The merger process between Korean Air (KE) and Asiana Airlines (OZ) has reached a significant milestone with final approval from the European Commission (EC). However, to complete the merger, it still requires review and approval from the U.S. Department of Justice (DOJ). Korean Air aims to finalize the merger by December 2024.
European Commission Approval and Conditions
On November 28, 2024, the EC announced that Korean Air had met the necessary conditions to address competition concerns. These conditions were outlined in a conditional approval in February 2024, primarily focused on alleviating competition issues on overlapping routes, including Barcelona, Frankfurt, Paris, and Rome.
T’way Air was designated as a “solution carrier” on these routes, with Korean Air providing T’way with aircraft, crew, and maintenance support. Asiana’s cargo division will be transferred to Air Incheon to ensure competition is maintained.

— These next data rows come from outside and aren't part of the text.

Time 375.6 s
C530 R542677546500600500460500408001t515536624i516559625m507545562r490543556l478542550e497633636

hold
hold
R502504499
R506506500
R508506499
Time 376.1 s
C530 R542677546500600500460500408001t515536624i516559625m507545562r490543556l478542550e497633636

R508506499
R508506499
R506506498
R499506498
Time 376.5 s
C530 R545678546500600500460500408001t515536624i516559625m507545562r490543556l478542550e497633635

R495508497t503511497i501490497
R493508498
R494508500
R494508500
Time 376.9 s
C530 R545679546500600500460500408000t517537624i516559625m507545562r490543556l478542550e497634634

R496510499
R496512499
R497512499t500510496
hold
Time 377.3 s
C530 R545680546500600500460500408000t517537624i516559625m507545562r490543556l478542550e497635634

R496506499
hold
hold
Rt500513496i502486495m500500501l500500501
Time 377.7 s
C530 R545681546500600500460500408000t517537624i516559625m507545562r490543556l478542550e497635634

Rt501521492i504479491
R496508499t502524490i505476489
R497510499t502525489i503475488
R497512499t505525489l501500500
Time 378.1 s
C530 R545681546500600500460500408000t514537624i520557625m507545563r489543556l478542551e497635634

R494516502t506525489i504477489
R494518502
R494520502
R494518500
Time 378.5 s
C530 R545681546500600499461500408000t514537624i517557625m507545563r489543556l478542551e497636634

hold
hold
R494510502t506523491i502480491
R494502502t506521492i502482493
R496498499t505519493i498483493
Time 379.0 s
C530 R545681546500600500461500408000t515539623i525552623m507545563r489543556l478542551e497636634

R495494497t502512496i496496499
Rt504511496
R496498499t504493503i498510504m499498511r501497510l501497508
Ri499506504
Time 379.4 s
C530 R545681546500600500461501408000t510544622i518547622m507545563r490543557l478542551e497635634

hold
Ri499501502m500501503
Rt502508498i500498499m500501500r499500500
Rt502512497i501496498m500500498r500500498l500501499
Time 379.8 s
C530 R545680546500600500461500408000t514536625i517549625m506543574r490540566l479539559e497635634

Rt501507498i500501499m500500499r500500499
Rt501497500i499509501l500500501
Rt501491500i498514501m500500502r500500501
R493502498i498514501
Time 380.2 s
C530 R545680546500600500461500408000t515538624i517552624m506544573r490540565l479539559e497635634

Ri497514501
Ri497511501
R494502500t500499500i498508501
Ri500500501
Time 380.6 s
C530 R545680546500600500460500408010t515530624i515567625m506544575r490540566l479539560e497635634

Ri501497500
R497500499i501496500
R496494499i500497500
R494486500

U.S. Review and Priorities
The U.S. Department of Justice is particularly concerned with the market dominance on trans-Pacific routes. The DOJ’s review will assess how the merger might impact competition in the U.S.-Korea air traffic and the potential for monopolistic risks.
Post-Merger Strategies
Once the merger is completed, Korean Air will become the seventh-largest airline in the world by passenger numbers. The company’s plans include:
- Ensuring Asiana’s financial stability and the repositioning of employees.
- Expanding its fleet to approximately 250 aircraft and strengthening global connectivity.
- Integrating Korean Air and Asiana’s low-cost carriers, Jin Air, Air Busan, and Air Seoul, to create South Korea’s largest low-cost airline group.